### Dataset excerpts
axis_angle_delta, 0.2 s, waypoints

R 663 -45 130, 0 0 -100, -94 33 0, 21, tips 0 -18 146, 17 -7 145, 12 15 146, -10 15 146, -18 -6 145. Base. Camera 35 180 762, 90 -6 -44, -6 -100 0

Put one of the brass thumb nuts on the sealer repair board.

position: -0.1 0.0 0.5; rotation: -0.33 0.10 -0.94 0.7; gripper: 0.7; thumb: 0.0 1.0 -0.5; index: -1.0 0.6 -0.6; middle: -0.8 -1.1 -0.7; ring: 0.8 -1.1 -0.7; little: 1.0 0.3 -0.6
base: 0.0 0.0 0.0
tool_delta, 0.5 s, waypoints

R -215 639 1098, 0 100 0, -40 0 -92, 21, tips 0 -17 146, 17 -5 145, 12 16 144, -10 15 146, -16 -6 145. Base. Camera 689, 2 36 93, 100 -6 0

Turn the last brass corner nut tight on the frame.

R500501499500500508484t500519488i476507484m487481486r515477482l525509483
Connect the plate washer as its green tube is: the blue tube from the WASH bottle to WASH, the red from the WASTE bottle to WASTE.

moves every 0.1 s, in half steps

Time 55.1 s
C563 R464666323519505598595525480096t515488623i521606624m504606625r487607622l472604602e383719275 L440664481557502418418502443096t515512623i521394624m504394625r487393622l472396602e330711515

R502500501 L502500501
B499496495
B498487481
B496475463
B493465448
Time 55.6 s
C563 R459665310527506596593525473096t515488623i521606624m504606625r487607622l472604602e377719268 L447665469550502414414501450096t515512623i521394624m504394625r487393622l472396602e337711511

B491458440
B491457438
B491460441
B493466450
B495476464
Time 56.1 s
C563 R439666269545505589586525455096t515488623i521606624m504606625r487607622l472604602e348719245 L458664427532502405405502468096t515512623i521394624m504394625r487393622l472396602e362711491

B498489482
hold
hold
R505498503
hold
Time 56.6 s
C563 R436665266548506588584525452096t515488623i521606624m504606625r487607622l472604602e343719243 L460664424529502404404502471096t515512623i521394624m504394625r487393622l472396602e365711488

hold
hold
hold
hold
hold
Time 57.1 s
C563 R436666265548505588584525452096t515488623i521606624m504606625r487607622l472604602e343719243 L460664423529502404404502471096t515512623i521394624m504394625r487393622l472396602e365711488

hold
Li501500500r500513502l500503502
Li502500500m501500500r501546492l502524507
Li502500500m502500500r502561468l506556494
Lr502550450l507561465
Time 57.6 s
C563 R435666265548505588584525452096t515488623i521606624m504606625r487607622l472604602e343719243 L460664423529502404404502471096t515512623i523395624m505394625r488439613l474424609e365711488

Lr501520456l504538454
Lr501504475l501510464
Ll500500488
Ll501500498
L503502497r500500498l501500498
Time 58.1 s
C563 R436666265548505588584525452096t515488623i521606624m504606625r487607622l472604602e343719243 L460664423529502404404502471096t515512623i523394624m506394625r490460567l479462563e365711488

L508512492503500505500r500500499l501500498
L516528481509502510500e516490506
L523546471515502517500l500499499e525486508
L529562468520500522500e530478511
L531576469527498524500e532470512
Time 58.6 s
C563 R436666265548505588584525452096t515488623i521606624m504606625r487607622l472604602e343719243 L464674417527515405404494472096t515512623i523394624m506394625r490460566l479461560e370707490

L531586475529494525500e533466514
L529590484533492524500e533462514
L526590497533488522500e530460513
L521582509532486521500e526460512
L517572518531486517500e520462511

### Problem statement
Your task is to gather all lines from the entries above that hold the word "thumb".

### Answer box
Put one of the brass thumb nuts on the sealer repair board.
position: -0.1 0.0 0.5; rotation: -0.33 0.10 -0.94 0.7; gripper: 0.7; thumb: 0.0 1.0 -0.5; index: -1.0 0.6 -0.6; middle: -0.8 -1.1 -0.7; ring: 0.8 -1.1 -0.7; little: 1.0 0.3 -0.6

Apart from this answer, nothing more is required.